此外,數字時代的金融風險曲線亦將呈現新特征。
科技變革也會推動金融風險形態和安全邊界發生重大變化,尤其是在傳統安全領域之外,信息、數據和網絡安全等非傳統安全領域的風險急劇攀升。
例如,網絡攻擊已成為網絡安全的主要威脅,其組織體系化、技術尖端化、頻率常態化、利益顯性化的特征日益顯著。
特別是金融機構作為數據、信息、資金等要素的交匯點和富集者,正成為網絡攻擊的「重災區」,一些大型金融機構遭遇的攻擊已經需要以億數量級為計,由此引發的網絡安全事件也呈現快速上升趨勢。

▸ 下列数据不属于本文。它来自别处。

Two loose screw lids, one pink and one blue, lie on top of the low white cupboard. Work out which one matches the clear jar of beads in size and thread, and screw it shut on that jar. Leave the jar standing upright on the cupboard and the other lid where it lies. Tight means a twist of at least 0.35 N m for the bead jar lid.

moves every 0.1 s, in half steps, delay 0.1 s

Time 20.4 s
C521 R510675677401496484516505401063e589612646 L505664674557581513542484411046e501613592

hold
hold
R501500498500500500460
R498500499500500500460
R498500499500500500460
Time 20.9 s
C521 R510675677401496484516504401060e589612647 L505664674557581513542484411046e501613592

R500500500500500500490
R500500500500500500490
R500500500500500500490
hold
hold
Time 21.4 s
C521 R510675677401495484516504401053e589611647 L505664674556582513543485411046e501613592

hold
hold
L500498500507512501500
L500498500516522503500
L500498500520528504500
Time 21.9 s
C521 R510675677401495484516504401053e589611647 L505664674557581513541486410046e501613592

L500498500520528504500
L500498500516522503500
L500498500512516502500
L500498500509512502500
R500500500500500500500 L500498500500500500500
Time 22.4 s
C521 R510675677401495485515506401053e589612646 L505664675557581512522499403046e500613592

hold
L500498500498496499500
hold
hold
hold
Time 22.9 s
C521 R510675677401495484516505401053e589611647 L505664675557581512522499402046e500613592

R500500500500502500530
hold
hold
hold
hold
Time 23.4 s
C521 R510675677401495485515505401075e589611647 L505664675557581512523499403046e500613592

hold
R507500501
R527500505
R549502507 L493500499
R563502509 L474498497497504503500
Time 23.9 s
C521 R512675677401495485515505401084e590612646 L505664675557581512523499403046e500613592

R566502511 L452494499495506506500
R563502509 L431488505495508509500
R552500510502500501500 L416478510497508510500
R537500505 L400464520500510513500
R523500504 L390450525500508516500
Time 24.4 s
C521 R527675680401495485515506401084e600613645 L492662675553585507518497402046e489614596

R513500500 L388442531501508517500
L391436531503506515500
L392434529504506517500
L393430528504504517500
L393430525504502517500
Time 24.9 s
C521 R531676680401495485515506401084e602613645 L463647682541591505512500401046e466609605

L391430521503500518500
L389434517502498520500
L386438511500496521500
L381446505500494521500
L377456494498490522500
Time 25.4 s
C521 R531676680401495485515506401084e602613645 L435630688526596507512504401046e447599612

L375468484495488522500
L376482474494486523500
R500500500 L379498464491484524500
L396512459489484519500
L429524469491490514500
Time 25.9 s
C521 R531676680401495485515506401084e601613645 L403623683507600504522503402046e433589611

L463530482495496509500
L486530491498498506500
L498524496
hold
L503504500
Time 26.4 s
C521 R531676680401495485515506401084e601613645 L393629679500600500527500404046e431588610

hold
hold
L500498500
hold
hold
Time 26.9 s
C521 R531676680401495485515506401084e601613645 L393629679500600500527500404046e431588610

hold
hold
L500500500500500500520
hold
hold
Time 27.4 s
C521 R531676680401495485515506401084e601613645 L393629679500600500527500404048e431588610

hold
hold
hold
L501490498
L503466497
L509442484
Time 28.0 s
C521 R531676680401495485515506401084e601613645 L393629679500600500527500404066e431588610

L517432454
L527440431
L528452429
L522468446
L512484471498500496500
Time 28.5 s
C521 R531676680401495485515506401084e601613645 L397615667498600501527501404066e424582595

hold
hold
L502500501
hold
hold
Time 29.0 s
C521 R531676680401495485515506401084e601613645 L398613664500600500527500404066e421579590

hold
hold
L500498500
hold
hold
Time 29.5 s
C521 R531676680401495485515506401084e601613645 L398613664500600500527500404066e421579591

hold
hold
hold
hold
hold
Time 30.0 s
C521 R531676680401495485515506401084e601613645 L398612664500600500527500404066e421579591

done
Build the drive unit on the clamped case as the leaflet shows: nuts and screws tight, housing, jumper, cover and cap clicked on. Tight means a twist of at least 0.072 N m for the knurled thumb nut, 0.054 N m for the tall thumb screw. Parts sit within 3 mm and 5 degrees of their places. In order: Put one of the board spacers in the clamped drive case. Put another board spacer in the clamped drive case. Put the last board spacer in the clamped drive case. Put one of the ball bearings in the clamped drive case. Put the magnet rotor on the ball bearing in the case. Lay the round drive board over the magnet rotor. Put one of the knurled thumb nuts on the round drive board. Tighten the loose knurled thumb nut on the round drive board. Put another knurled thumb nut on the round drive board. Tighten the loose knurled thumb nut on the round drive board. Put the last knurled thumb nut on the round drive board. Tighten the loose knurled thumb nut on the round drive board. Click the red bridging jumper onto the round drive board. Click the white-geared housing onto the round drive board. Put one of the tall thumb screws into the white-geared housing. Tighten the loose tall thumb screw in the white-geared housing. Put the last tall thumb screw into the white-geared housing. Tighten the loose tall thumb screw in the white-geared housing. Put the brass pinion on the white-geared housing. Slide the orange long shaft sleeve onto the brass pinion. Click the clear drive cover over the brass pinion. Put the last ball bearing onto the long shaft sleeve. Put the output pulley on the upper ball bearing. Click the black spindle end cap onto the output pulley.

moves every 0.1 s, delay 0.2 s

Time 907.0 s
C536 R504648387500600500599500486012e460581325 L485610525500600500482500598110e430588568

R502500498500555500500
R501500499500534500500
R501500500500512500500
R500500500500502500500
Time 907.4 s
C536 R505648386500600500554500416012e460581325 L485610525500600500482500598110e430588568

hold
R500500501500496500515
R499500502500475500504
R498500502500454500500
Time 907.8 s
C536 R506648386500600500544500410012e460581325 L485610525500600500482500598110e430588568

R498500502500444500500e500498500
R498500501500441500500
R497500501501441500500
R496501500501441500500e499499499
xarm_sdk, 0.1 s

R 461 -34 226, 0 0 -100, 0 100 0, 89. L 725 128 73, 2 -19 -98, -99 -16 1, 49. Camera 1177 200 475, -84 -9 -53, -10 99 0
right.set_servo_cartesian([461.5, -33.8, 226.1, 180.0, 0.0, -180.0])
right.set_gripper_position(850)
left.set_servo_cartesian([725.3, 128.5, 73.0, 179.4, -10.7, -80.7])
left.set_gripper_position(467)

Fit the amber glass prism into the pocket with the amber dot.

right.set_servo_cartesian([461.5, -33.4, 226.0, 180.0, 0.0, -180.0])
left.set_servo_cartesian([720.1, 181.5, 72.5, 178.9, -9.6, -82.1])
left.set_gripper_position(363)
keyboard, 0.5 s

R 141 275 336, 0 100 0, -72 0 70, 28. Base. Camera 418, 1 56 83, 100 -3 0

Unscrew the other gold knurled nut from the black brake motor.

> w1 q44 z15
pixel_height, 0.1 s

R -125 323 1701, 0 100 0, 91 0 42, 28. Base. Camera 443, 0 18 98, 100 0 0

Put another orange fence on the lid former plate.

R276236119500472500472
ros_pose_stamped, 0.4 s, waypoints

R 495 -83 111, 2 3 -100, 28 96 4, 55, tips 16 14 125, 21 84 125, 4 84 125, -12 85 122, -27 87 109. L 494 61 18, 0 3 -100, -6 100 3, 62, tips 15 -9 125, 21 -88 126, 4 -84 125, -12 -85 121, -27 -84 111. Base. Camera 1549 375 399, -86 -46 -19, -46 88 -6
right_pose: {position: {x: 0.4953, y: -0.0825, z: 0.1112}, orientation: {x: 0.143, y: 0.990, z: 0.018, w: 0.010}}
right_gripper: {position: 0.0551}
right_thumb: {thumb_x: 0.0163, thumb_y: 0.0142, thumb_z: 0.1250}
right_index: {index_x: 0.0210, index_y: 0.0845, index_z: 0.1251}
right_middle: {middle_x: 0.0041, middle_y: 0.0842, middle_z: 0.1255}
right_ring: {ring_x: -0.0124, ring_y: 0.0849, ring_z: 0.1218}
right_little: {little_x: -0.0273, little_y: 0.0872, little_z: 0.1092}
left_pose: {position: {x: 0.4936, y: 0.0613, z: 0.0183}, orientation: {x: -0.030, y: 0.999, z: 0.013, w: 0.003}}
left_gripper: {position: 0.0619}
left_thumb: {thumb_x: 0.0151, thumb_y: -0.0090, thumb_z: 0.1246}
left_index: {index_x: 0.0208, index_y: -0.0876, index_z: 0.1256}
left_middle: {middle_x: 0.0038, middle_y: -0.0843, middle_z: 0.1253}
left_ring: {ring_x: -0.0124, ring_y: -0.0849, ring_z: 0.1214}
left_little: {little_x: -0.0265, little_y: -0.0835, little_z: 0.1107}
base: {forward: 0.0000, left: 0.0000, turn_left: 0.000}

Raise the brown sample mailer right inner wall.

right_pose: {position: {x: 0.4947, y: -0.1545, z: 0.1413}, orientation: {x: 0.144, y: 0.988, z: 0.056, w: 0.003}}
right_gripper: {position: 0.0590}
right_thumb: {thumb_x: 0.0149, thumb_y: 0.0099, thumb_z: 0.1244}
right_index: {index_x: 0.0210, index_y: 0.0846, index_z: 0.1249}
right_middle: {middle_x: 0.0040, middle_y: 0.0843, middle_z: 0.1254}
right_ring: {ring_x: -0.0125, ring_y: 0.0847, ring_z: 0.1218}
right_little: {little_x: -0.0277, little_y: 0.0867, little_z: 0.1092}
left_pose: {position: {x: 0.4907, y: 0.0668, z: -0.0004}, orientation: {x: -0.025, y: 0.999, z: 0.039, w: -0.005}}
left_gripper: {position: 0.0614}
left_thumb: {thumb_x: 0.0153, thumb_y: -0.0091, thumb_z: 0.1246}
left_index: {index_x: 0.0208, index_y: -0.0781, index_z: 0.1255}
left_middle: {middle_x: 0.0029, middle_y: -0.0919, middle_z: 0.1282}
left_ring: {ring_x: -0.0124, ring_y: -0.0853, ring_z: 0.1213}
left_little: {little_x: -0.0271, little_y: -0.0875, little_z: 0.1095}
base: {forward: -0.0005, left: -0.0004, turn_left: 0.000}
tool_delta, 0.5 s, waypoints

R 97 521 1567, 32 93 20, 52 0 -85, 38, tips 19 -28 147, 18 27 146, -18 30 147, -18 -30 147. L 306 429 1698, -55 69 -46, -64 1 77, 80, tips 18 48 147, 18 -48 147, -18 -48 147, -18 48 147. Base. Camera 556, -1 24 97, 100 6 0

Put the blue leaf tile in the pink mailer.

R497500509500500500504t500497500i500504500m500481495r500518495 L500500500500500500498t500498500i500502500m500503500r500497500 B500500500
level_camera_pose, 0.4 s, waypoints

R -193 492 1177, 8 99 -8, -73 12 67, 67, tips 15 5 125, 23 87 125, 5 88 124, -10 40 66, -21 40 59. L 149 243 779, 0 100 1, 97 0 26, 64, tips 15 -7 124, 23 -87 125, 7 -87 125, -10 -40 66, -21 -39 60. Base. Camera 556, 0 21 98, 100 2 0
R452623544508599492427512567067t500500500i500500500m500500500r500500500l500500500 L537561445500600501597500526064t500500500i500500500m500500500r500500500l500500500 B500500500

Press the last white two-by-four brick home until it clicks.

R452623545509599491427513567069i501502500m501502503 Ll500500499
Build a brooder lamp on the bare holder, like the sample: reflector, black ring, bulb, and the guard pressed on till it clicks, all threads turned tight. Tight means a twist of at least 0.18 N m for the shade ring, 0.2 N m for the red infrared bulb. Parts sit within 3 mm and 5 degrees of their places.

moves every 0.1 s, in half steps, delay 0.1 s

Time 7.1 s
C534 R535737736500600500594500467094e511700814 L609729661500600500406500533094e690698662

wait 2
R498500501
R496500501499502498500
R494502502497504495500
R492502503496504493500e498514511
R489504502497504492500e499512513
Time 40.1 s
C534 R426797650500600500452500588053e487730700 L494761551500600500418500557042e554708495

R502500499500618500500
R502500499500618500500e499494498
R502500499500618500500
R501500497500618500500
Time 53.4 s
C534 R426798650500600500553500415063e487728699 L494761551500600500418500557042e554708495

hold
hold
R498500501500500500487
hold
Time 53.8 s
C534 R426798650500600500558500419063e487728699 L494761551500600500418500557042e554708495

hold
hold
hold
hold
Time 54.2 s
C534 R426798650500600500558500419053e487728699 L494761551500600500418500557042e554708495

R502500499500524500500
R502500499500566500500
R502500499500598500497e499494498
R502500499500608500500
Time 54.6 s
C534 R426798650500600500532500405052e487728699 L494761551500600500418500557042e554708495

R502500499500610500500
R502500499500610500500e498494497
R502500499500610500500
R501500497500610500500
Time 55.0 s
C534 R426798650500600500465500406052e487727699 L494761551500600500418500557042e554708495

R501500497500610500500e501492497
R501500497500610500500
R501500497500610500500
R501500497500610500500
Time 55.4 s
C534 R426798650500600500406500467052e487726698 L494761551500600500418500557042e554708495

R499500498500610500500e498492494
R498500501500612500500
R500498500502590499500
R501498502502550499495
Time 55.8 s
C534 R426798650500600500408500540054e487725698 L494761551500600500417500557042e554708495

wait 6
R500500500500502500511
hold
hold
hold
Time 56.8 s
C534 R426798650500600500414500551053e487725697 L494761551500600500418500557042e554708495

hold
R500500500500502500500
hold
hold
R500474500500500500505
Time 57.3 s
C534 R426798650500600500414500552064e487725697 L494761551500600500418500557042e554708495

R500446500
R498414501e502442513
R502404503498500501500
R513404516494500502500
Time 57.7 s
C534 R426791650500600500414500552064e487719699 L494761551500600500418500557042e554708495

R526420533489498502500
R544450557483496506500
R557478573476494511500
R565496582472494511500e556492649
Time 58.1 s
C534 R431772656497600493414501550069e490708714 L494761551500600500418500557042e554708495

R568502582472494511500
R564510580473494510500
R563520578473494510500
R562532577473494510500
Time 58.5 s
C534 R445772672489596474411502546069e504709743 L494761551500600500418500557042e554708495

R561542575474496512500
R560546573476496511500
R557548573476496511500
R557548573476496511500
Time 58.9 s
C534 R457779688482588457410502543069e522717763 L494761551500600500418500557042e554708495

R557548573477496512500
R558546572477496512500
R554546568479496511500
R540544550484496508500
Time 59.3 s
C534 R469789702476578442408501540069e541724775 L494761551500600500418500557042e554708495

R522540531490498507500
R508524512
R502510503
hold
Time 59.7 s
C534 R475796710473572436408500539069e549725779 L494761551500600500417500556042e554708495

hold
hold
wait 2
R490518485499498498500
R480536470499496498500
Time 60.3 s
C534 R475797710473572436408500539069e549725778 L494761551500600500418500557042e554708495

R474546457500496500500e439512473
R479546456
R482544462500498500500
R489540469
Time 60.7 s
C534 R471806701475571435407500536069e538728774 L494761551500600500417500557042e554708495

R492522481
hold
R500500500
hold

為此,金融風險防控的理念和體系都需要進一步優化升級。
金融經營管理模式再塑造
置身于數字經濟浪潮中,金融業需要積極適應變革、擁抱變革,激發內在活力和創造力,構建功能完備、結構合理、安全高效的現代金融體系。
一是金融經營管理模式的再塑造。
適應金融市場「強聯動」與「微循環」發展新趨勢,金融機構應該全面深入調整資產負債表形態,創新數字經濟下的服務模式,在傳統商行業務基礎上,煥發現代金融業務的活性與韌性,積聚更高的經營能量。
同時,管理活動需與經營活動相關要素緊密結合,做到「無經營勿管理」,避免落入「安全駕駛零公里」的空頭管理中,尤其是當前科技已對社會價值網絡深度再造,環境、社會、治理、公共服務等任何一點都可能對企業整體價值帶來重大影響,要求金融管理目標更加網絡化、極致化、精確化、實時化。
二是金融大數據應用的再突破。
數據是數字時代的石油,AI大模型的造物,特別是AGI和ASI,之所以能獲得向人類不斷逼近的認知力、判斷力、決策力,關鍵在于對數據的挖掘提升到了前所未有的深度。
面對正以指數級增長的數據資源,金融業應該進一步打破數據孤島和數據碎片,有效集成和提煉各類結構性數據和非結構性數據,形成更高維度、更高質量、更多來源、更多場景的數據積累和交叉檢核。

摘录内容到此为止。